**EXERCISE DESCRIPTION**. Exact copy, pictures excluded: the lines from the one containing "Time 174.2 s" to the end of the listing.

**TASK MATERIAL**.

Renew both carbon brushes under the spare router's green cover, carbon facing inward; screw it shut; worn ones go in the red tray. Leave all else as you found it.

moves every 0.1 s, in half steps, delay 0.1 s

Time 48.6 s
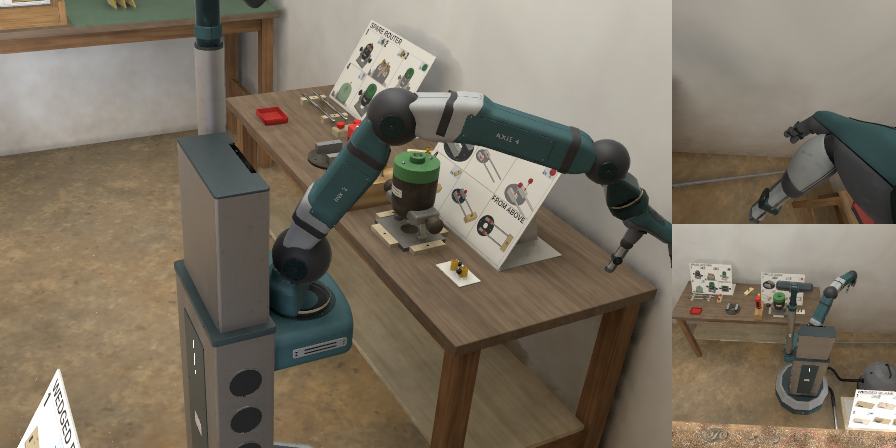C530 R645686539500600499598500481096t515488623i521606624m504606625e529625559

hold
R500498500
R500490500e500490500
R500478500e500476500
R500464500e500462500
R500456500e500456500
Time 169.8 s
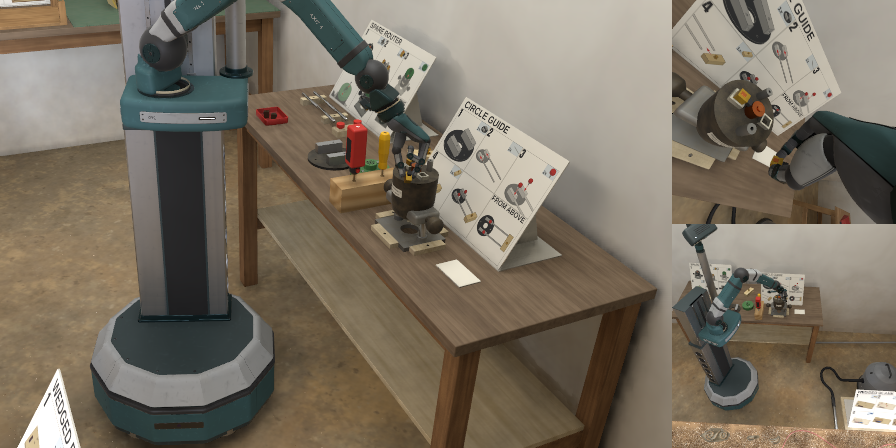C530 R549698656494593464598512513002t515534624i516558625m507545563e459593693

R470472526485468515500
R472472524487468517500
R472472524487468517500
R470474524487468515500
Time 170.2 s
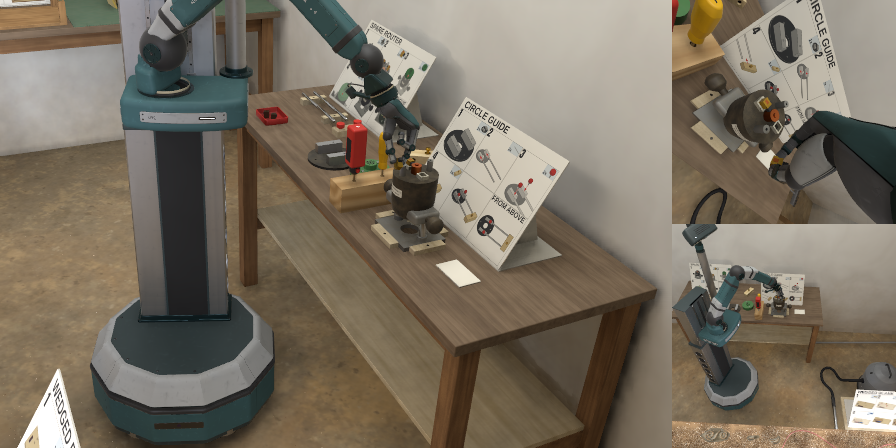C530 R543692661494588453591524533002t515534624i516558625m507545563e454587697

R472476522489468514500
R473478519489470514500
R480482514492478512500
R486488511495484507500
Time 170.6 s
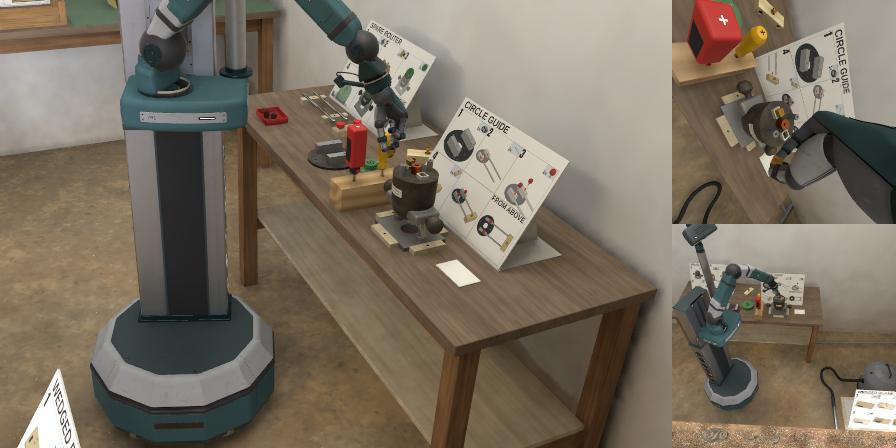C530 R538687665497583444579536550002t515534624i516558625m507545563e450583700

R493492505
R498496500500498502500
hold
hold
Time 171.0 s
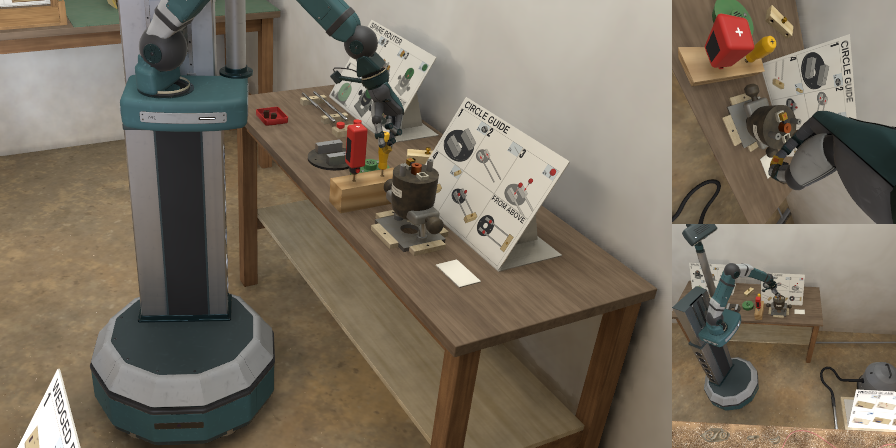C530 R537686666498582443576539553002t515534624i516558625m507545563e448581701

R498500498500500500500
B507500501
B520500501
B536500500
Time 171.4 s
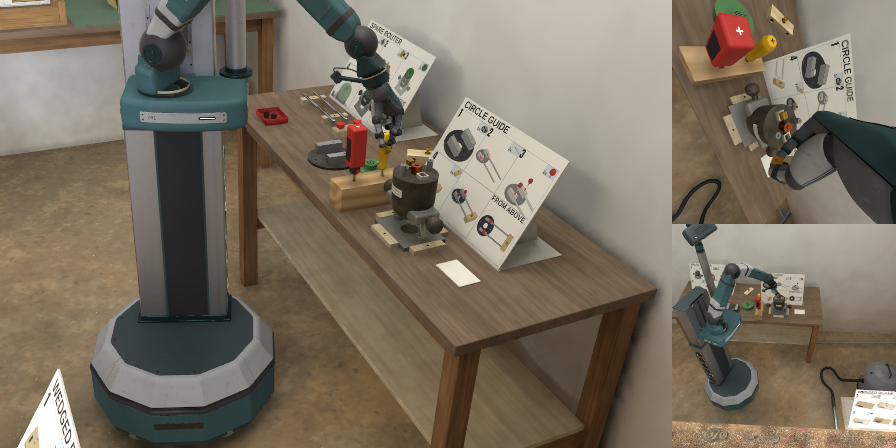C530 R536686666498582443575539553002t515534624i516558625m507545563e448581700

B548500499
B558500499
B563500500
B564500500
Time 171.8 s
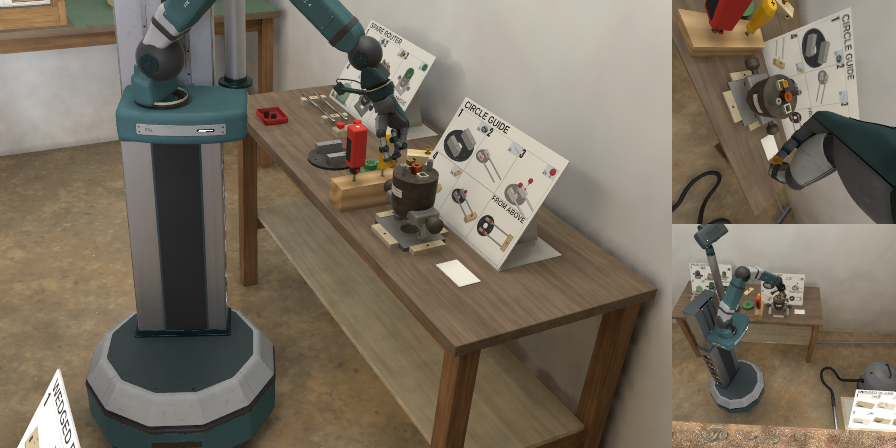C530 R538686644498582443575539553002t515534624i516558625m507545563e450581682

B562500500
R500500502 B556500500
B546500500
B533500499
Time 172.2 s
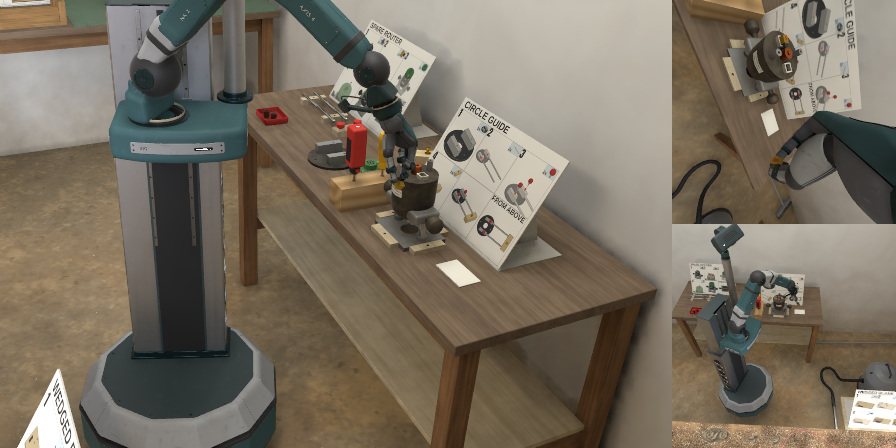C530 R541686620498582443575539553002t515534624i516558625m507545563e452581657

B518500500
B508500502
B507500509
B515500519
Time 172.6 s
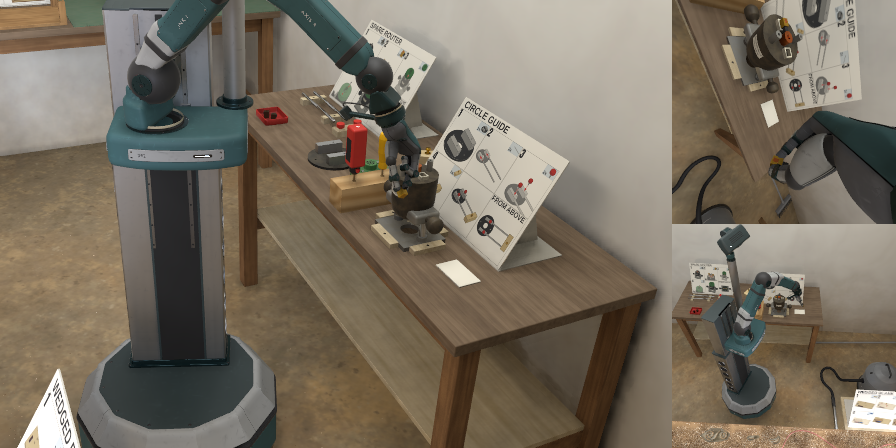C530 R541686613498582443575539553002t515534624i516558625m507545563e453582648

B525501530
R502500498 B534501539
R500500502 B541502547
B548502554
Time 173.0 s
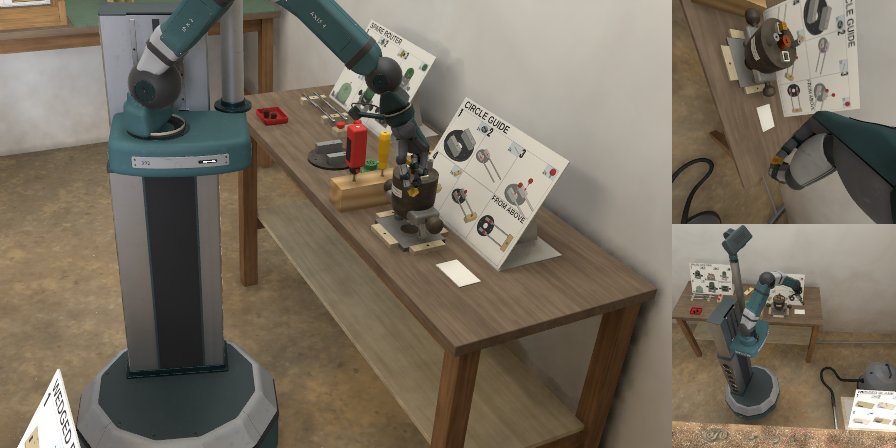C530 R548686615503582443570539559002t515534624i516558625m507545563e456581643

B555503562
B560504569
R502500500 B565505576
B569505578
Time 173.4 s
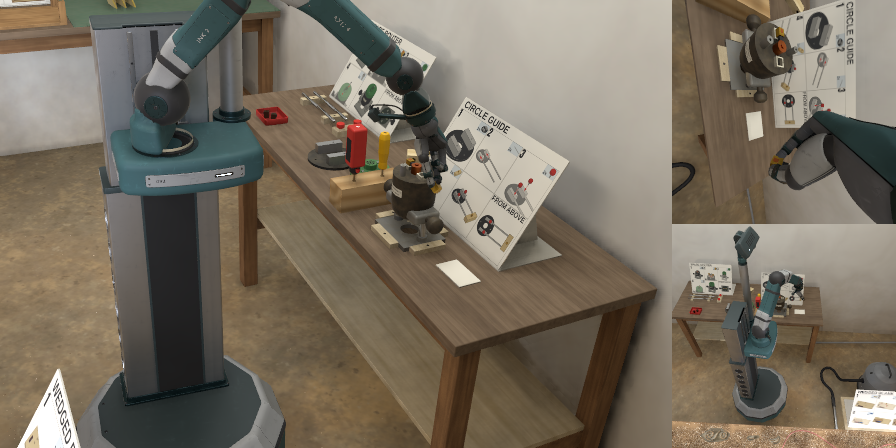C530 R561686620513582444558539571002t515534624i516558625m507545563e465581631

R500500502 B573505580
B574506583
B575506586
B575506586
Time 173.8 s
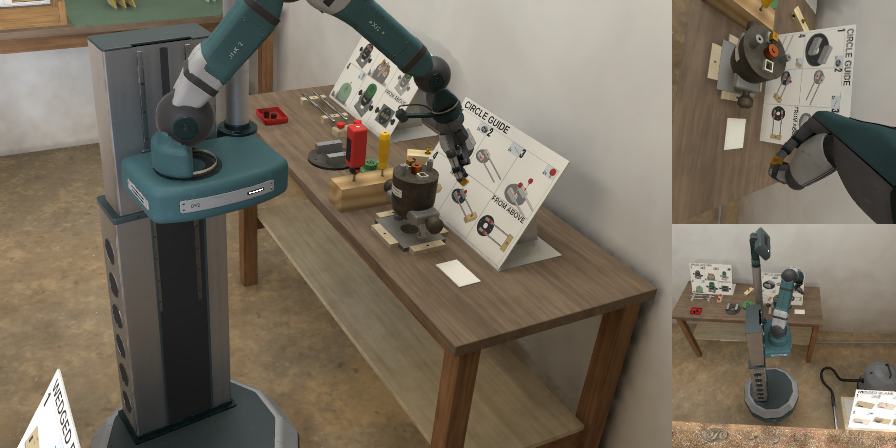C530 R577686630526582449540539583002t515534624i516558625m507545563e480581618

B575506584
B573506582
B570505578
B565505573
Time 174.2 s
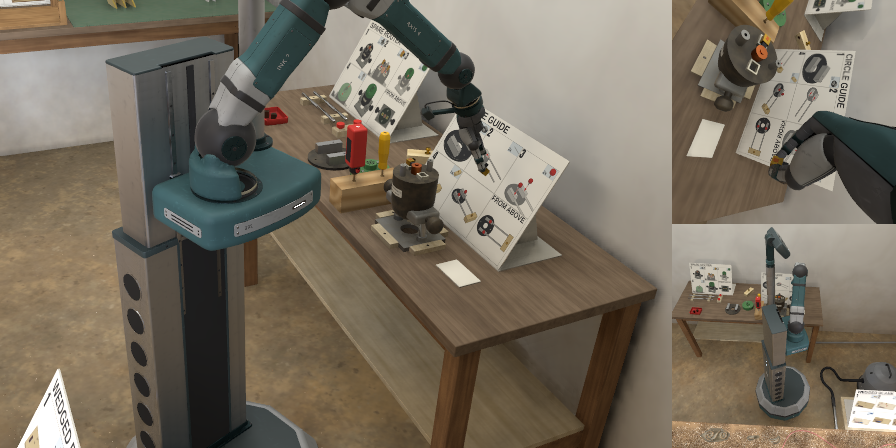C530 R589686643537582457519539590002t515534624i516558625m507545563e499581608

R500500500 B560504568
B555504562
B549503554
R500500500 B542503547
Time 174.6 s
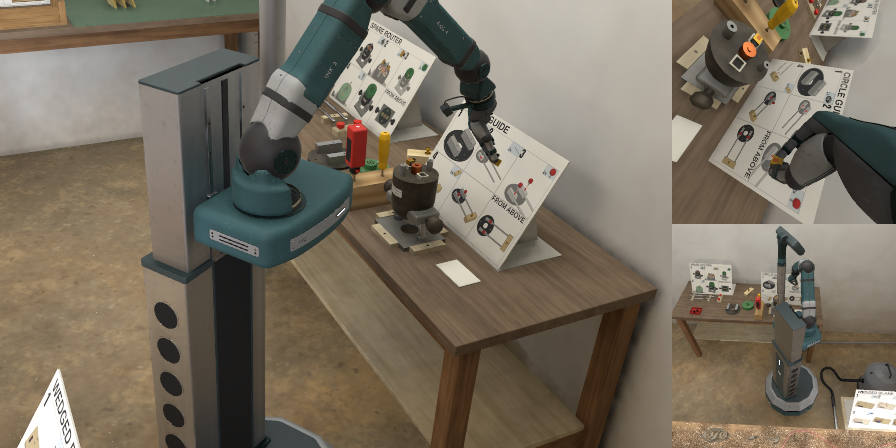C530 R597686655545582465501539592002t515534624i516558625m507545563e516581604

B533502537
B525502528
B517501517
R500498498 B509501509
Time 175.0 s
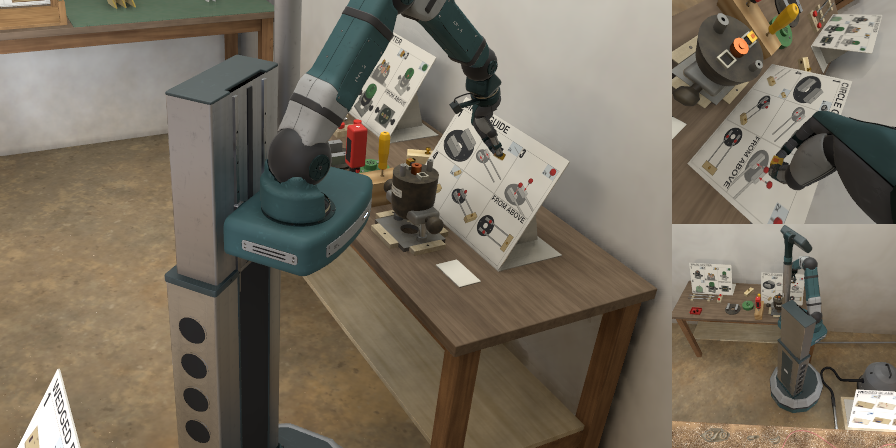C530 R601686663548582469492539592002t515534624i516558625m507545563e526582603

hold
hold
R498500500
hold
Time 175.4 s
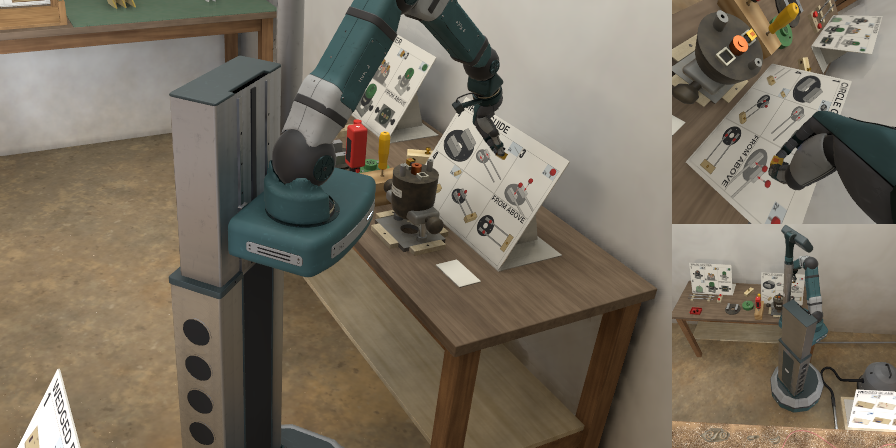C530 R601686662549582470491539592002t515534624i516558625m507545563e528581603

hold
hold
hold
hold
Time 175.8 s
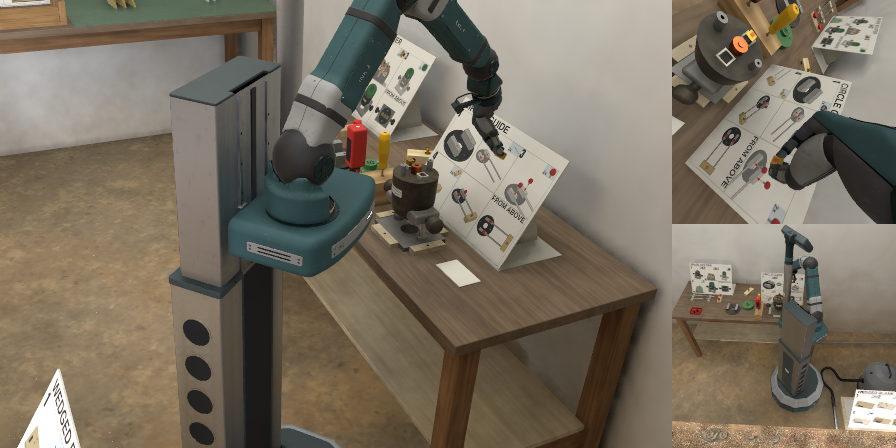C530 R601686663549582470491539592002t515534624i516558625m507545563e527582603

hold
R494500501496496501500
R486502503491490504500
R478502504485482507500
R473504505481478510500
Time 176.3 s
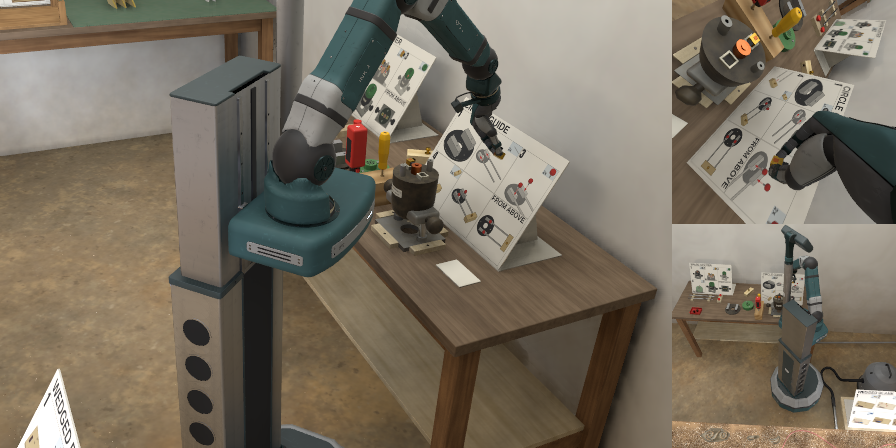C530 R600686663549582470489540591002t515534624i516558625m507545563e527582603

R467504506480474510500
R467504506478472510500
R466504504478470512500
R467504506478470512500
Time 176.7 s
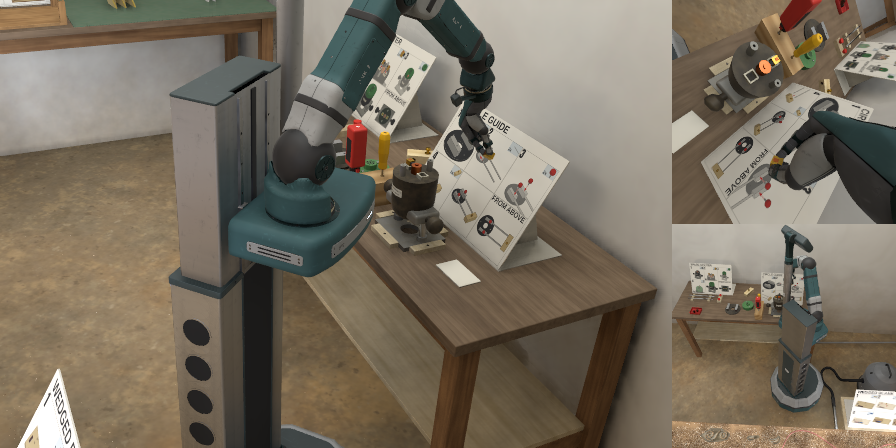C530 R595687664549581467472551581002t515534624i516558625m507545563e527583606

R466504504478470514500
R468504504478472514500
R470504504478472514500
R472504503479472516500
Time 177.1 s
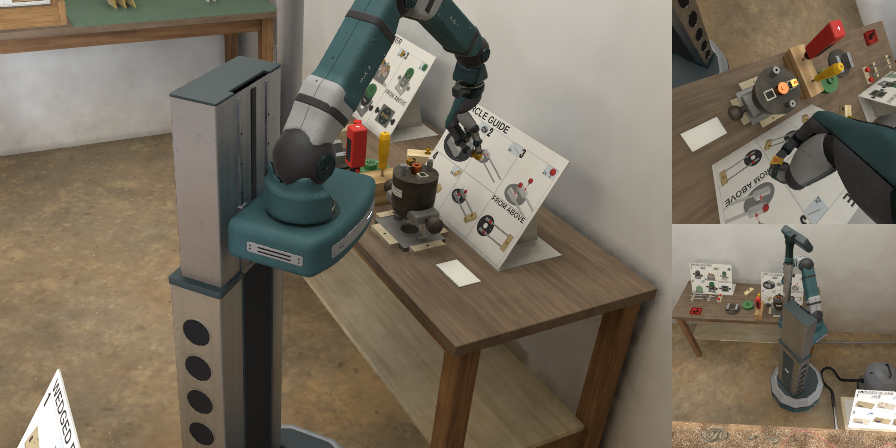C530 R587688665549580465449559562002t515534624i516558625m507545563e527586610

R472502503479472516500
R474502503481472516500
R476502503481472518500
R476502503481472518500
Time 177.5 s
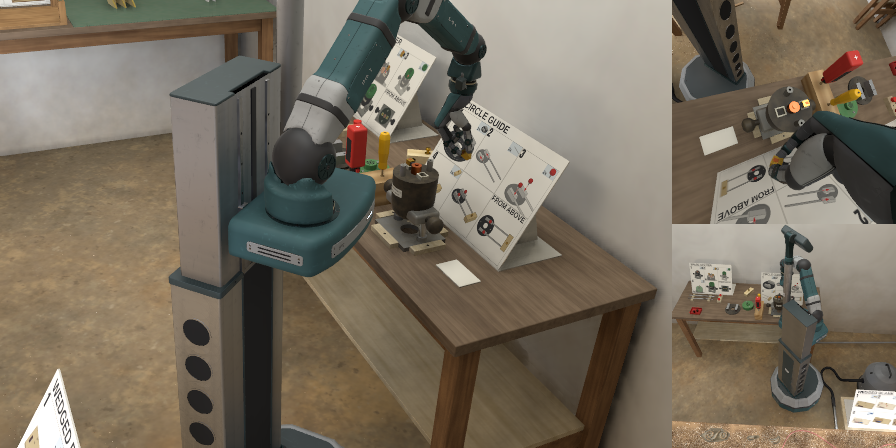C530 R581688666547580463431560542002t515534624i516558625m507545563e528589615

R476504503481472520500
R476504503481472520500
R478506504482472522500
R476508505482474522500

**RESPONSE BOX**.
Time 174.2 s
C530 R589686643537582457519539590002t515534624i516558625m507545563e499581608

R500500500 B560504568
B555504562
B549503554
R500500500 B542503547
Time 174.6 s
C530 R597686655545582465501539592002t515534624i516558625m507545563e516581604

B533502537
B525502528
B517501517
R500498498 B509501509
Time 175.0 s
C530 R601686663548582469492539592002t515534624i516558625m507545563e526582603

hold
hold
R498500500
hold
Time 175.4 s
C530 R601686662549582470491539592002t515534624i516558625m507545563e528581603

hold
hold
hold
hold
Time 175.8 s
C530 R601686663549582470491539592002t515534624i516558625m507545563e527582603

hold
R494500501496496501500
R486502503491490504500
R478502504485482507500
R473504505481478510500
Time 176.3 s
C530 R600686663549582470489540591002t515534624i516558625m507545563e527582603

R467504506480474510500
R467504506478472510500
R466504504478470512500
R467504506478470512500
Time 176.7 s
C530 R595687664549581467472551581002t515534624i516558625m507545563e527583606

R466504504478470514500
R468504504478472514500
R470504504478472514500
R472504503479472516500
Time 177.1 s
C530 R587688665549580465449559562002t515534624i516558625m507545563e527586610

R472502503479472516500
R474502503481472516500
R476502503481472518500
R476502503481472518500
Time 177.5 s
C530 R581688666547580463431560542002t515534624i516558625m507545563e528589615

R476504503481472520500
R476504503481472520500
R478506504482472522500
R476508505482474522500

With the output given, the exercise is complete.